Work independently to effectively execute: Quarterly loss / loan loss reserve forecasting and stress testing processes (CCAR, QMMF, Recovery Plan) deliverables for one or more retail portfolios with primary focus on NA cards
Associated governance activities (Manager Control Assessment, End User Computing, Activity Risk Control Monitoring and its Assessment Units)
Cross-portfolio and cross-functional collaboration on loss / loan loss reserve forecasting and stress testing analytics
Assist in review and challenge of existing models, and model outputs to identify areas of improvement relative to portfolio & macro-economic trends.
Understand the calculation of reserves, components of P&L, and the impact of CECL on CCAR results besides understanding the synergies between two processes.

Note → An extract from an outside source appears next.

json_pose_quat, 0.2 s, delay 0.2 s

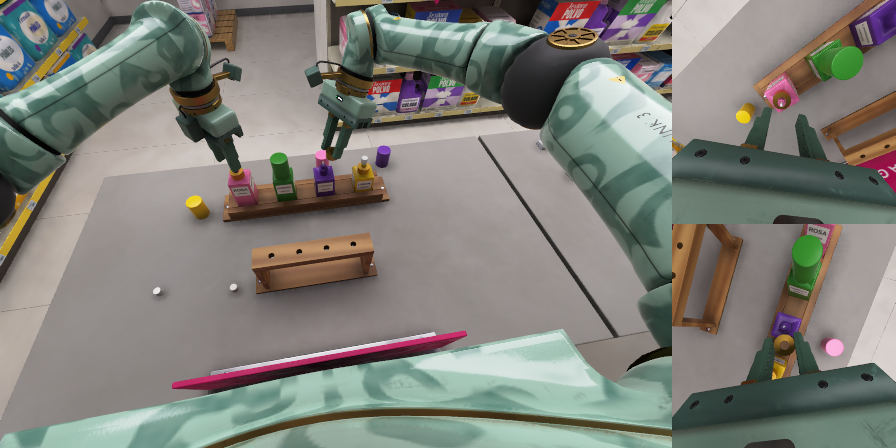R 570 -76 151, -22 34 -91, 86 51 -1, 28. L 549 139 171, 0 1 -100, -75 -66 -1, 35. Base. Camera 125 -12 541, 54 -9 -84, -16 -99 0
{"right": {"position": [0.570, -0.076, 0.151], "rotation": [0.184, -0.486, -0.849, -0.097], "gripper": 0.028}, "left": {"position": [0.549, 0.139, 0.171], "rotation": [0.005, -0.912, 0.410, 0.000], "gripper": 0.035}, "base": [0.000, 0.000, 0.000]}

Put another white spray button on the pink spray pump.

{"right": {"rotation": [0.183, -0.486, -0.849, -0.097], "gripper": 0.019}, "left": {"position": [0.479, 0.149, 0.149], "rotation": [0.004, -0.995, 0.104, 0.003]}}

Collaborate with other teams like Risk Modeling, Portfolio & New Account Forecasting, Data Reporting and Finance to complete requests on financial planning & CCAR/DFAST results and increased integration of credit risk & PPNR results
Perform complex risk policy analytics in terms of sizing the impact of credit/business/regulatory policies on loss performance and incorporate it into the stress testing process
Perform econometric analysis to estimate and explain the impact of changing macroeconomic trends on Portfolio Performance Losses, delinquency etc.
Establish and continually evolve standardized business and submission documentation.
Collaborate with Risk and Finance organization to understand sources of data and continue to improve the process of defining, extracting and utilizing data.
Identify areas of improvement in BAU and drive process efficiency through process simplification and automation (VBA, SAS, etc.)
Execute information controls (version control, central results summary) to meet business objectives with utmost clarity.
Requirements
13+ years work experience in financial services, business analytics or management consulting.
Understanding of risk management.
Knowledge of credit card industry and key regulatory activities (CCAR) is a plus.
Experience in CCAR / DFAST/Stress Testing is preferred.
Strong understanding and hands-on experience with econometric and empirical forecasting models.
Experience in data science / machine learning is preferred with ability to handle large datasets.
Experience in using analytical packages like SAS, datacube/Essbase, MS Office (Excel, Powerpoint).